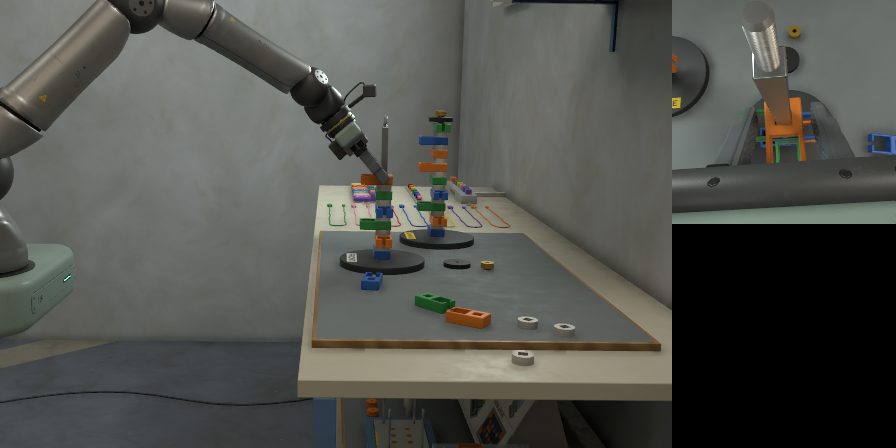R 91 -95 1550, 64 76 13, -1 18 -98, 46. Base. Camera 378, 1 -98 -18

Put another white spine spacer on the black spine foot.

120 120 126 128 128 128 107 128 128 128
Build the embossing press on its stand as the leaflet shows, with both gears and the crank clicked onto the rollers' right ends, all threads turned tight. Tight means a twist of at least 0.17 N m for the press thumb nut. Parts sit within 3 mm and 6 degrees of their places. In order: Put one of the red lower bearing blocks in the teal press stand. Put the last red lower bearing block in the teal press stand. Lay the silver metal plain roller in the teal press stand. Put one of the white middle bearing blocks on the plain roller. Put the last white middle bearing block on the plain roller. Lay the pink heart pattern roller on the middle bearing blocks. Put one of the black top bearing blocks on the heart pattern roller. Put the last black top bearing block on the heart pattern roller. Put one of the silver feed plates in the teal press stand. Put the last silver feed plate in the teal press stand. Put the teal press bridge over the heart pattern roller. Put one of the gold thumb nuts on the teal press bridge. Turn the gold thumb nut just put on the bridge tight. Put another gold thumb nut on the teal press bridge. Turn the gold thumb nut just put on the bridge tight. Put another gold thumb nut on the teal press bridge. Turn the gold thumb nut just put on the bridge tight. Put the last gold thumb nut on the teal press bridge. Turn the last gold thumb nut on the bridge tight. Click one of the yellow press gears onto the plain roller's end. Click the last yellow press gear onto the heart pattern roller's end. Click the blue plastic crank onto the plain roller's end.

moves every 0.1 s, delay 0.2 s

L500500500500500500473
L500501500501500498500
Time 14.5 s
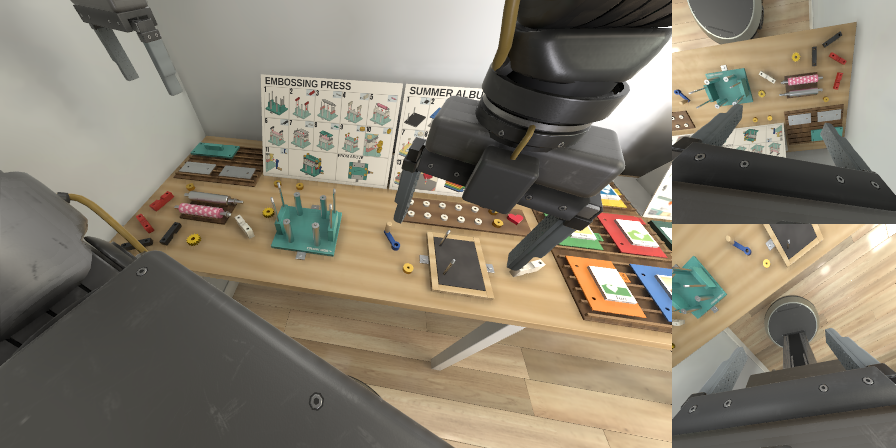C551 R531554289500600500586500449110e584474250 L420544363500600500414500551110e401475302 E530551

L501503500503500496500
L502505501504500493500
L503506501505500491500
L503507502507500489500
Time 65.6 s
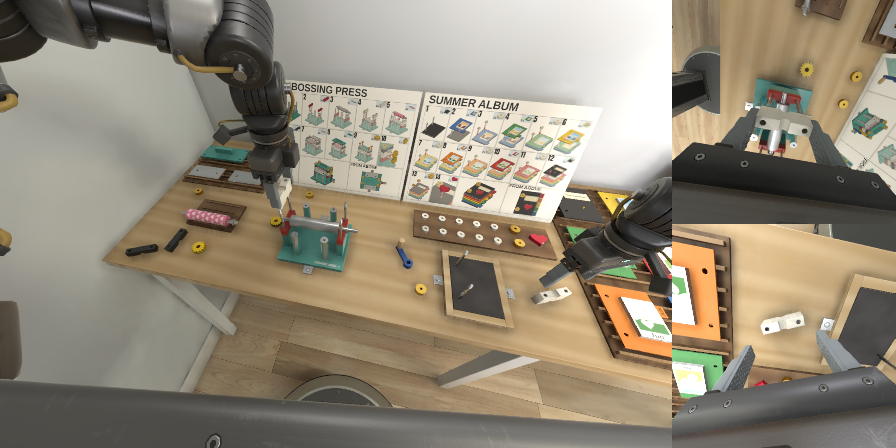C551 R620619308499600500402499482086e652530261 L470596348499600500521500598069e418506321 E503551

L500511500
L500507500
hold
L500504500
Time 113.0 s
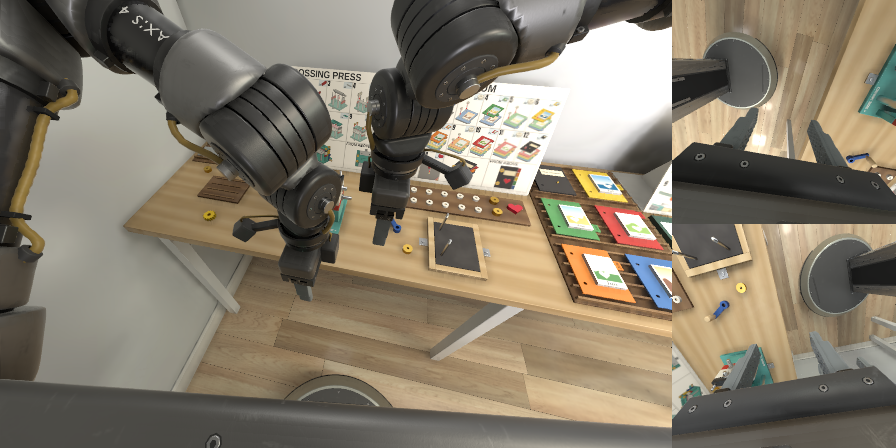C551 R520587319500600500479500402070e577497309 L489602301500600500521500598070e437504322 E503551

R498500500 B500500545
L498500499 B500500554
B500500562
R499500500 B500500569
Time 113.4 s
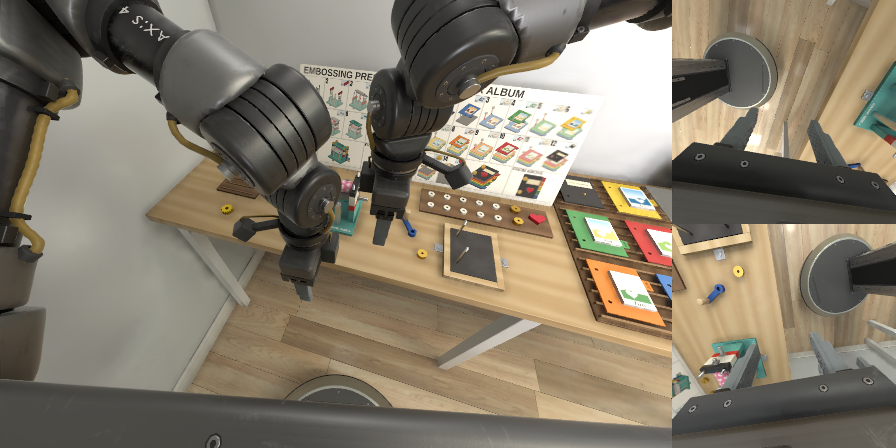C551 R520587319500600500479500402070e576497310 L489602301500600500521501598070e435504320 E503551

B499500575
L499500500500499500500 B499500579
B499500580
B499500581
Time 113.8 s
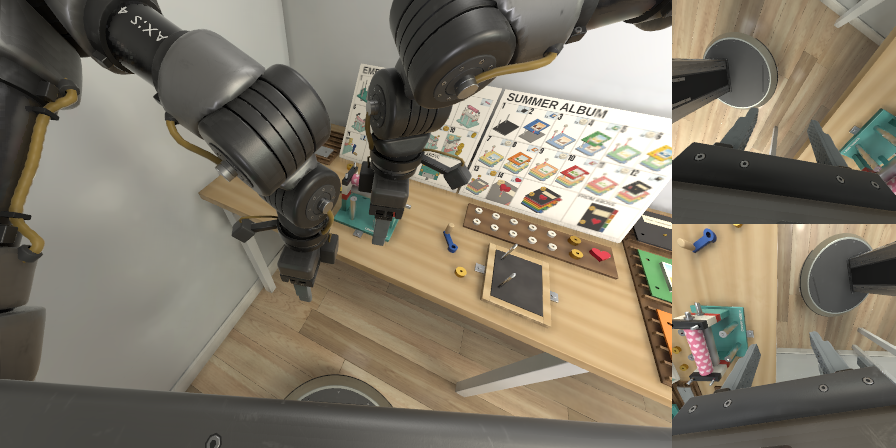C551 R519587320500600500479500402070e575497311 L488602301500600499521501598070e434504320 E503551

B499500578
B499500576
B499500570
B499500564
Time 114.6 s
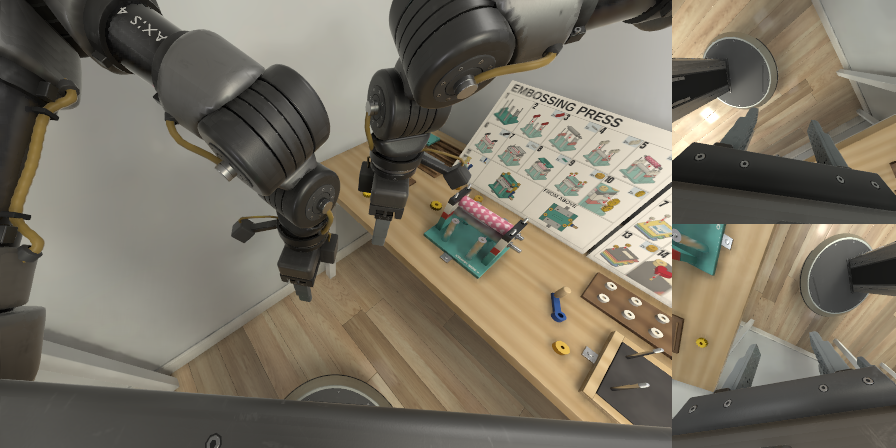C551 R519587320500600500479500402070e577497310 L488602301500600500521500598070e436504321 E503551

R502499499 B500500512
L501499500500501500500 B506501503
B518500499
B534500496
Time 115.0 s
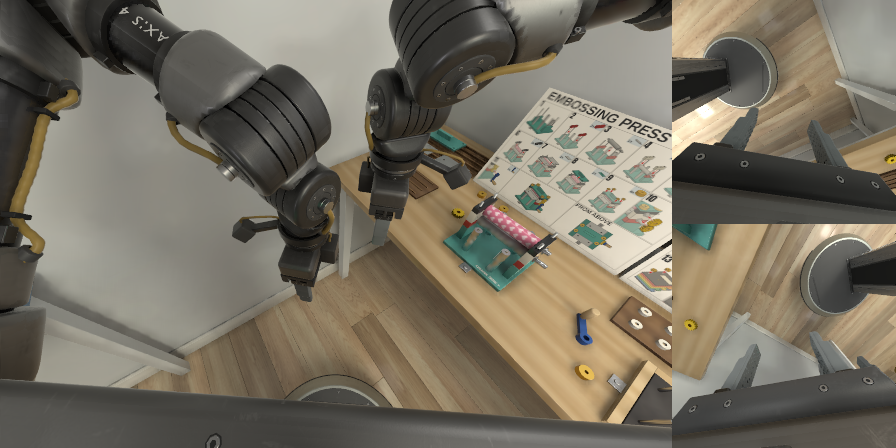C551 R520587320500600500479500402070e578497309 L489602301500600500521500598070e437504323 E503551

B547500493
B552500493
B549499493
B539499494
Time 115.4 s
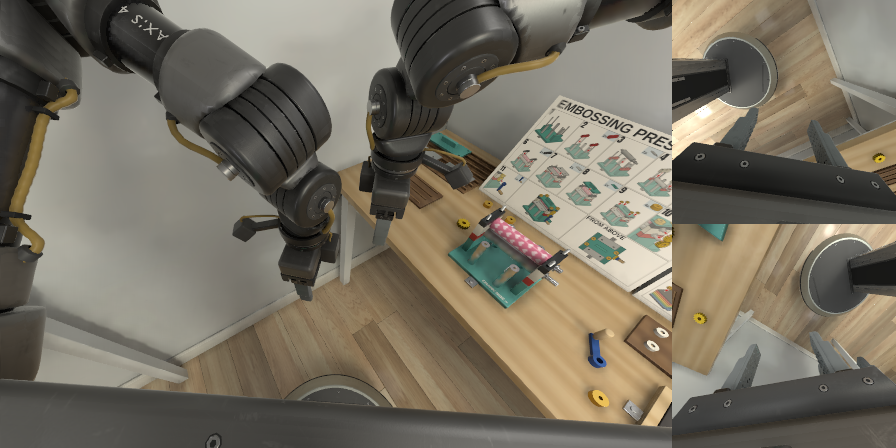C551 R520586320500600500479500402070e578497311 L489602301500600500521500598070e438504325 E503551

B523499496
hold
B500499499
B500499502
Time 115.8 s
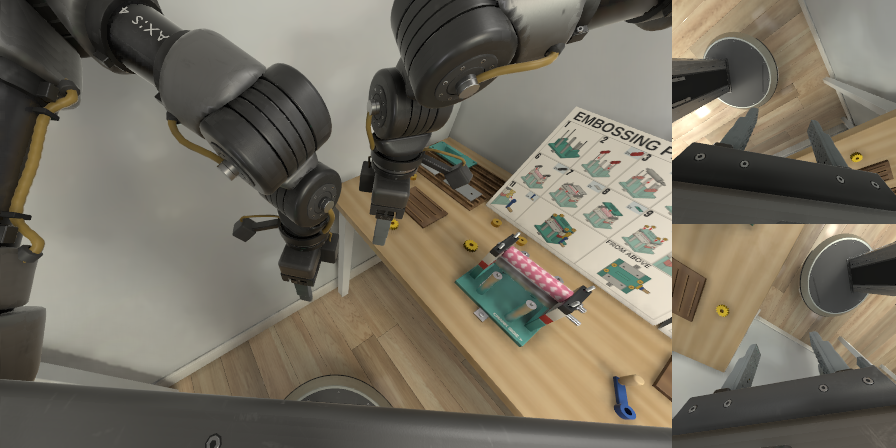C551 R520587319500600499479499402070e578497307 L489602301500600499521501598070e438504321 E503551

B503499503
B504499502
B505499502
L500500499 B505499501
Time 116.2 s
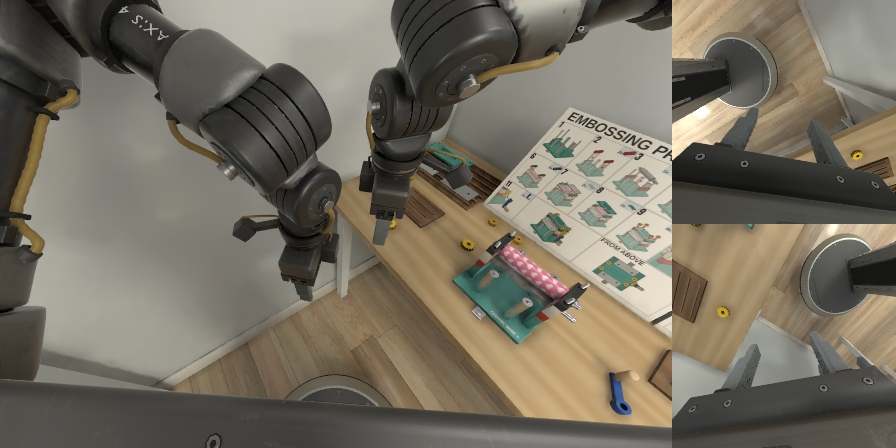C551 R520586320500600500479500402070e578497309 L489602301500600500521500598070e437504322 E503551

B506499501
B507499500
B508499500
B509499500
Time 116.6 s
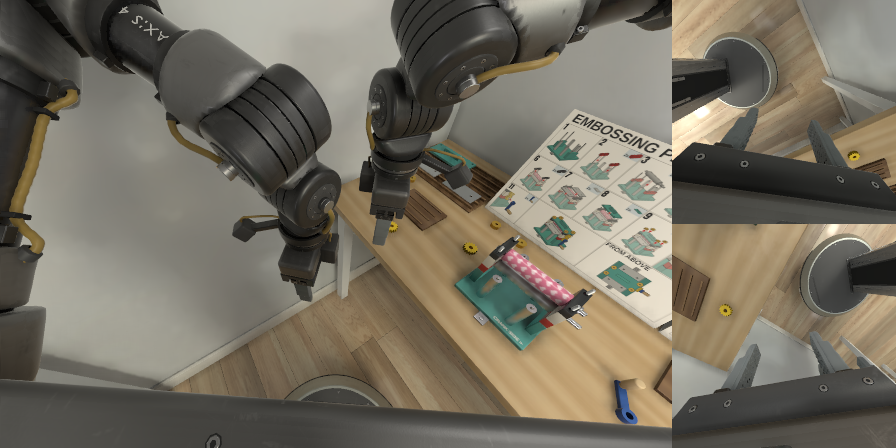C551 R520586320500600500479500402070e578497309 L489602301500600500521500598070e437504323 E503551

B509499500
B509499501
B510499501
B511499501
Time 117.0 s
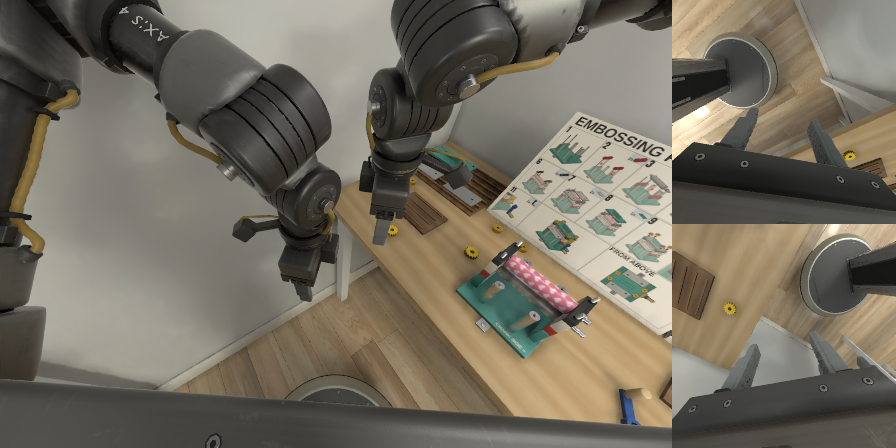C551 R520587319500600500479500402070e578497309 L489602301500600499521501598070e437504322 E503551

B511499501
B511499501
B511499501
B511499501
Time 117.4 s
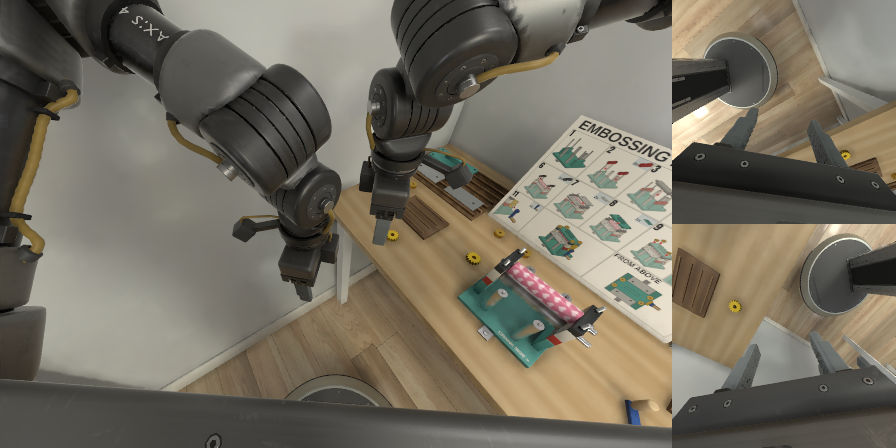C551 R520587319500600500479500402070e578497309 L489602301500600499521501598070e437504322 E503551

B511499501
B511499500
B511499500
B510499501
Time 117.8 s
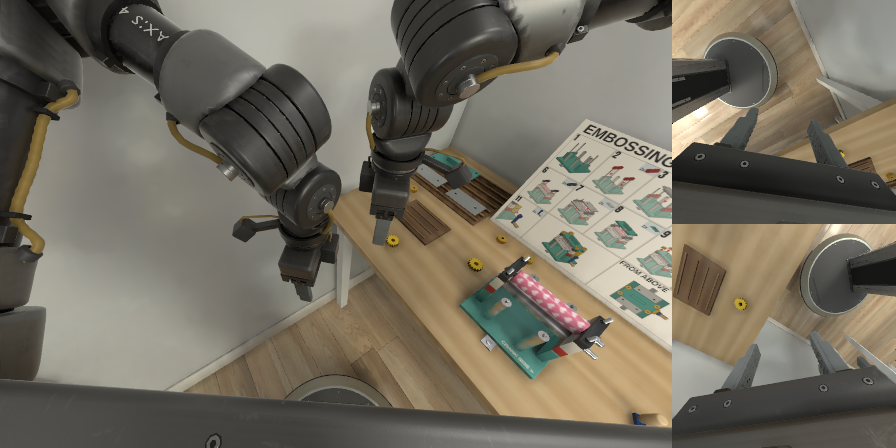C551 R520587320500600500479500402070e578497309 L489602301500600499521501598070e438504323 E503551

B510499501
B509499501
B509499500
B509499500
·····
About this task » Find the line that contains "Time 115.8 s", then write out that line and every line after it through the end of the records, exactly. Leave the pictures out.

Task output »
Time 115.8 s
C551 R520587319500600499479499402070e578497307 L489602301500600499521501598070e438504321 E503551

B503499503
B504499502
B505499502
L500500499 B505499501
Time 116.2 s
C551 R520586320500600500479500402070e578497309 L489602301500600500521500598070e437504322 E503551

B506499501
B507499500
B508499500
B509499500
Time 116.6 s
C551 R520586320500600500479500402070e578497309 L489602301500600500521500598070e437504323 E503551

B509499500
B509499501
B510499501
B511499501
Time 117.0 s
C551 R520587319500600500479500402070e578497309 L489602301500600499521501598070e437504322 E503551

B511499501
B511499501
B511499501
B511499501
Time 117.4 s
C551 R520587319500600500479500402070e578497309 L489602301500600499521501598070e437504322 E503551

B511499501
B511499500
B511499500
B510499501
Time 117.8 s
C551 R520587320500600500479500402070e578497309 L489602301500600499521501598070e438504323 E503551

B510499501
B509499501
B509499500
B509499500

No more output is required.